Kann der Arbeitgeber Homeoffice anordnen?

Nicht jeder Arbeitnehmer ist an einer Tätigkeit im Homeoffice interessiert. Sofern sich aus dem Arbeitsvertrag nichts anderes ergibt, ist der Arbeitgeber nicht allein wegen seines arbeitsvertraglichen Weisungsrechts berechtigt, dem Arbeitnehmer einen Telearbeitsplatz zuzuweisen. Lehnt der Arbeitnehmer die Ausführung der Telearbeit ab, liegt keine beharrliche Arbeitsverweigerung vor. Dass Arbeitnehmer z.B. zur besseren Vereinbarung von Familie und Beruf an einer Telearbeit interessiert sein können, führt nicht zu einer diesbezüglichen Erweiterung des Weisungsrechts des Arbeitgebers (LAG Berlin-Brandenburg, 10.10.2018 - Az: 17 Sa 562/18).

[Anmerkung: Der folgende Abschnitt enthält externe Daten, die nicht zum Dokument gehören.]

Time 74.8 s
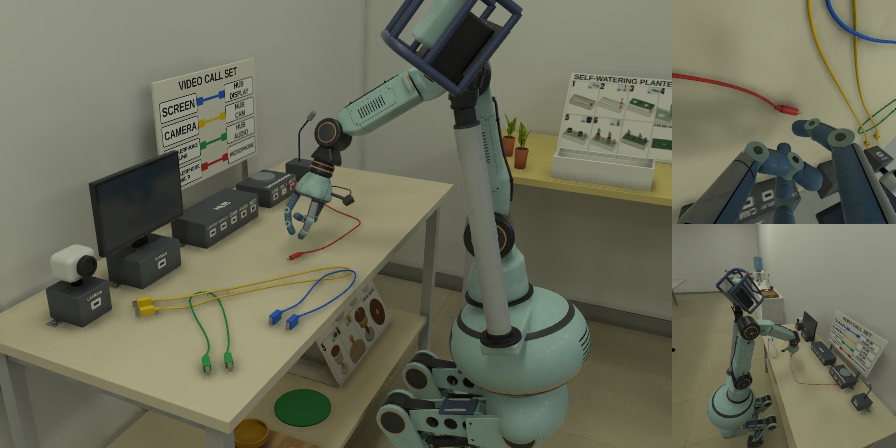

Arbeitszeit und Erreichbarkeit im Homeoffice

Die Flexibilität des Homeoffice bringt viele Vorteile mit sich, kann aber auch zu Unsicherheiten in Bezug auf Arbeitszeit und Erreichbarkeit führen.

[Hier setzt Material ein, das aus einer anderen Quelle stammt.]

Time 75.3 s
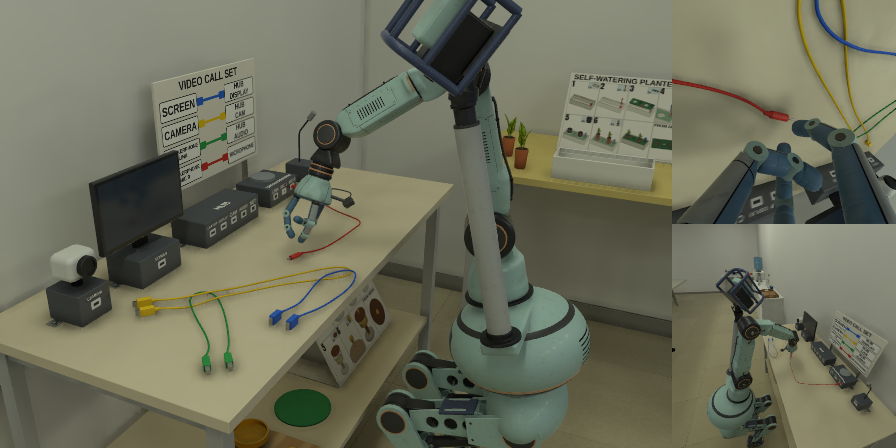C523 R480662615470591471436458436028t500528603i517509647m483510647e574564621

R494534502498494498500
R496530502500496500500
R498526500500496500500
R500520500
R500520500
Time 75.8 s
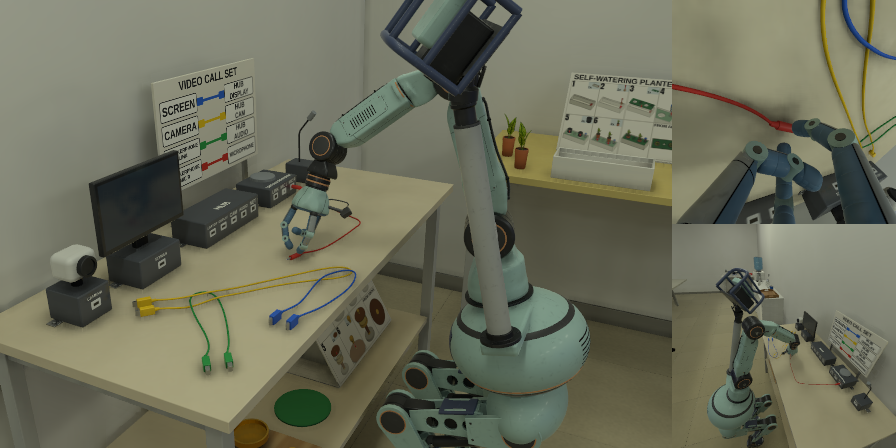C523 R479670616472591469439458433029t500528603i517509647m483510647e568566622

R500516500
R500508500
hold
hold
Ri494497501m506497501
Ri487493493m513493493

Die Regelungen zur Arbeitszeit gelten auch im Homeoffice. Arbeitgeber müssen sicherstellen, dass die Arbeitszeit gemäß den gesetzlichen Vorgaben erfasst und dokumentiert wird. Die Arbeitszeitgesetze, die Pausenregelungen und Ruhezeiten regeln, gelten ebenso für Homeoffice-Tätigkeiten. Arbeitnehmer sollten klare Vereinbarungen darüber treffen, wann die Arbeitszeit beginnt und endet, um Überstunden zu vermeiden. Die klare Abgrenzung zwischen Arbeitszeit und Freizeit ist im Homeoffice oft schwieriger, daher ist eine bewusste Gestaltung der Arbeitszeit besonders wichtig.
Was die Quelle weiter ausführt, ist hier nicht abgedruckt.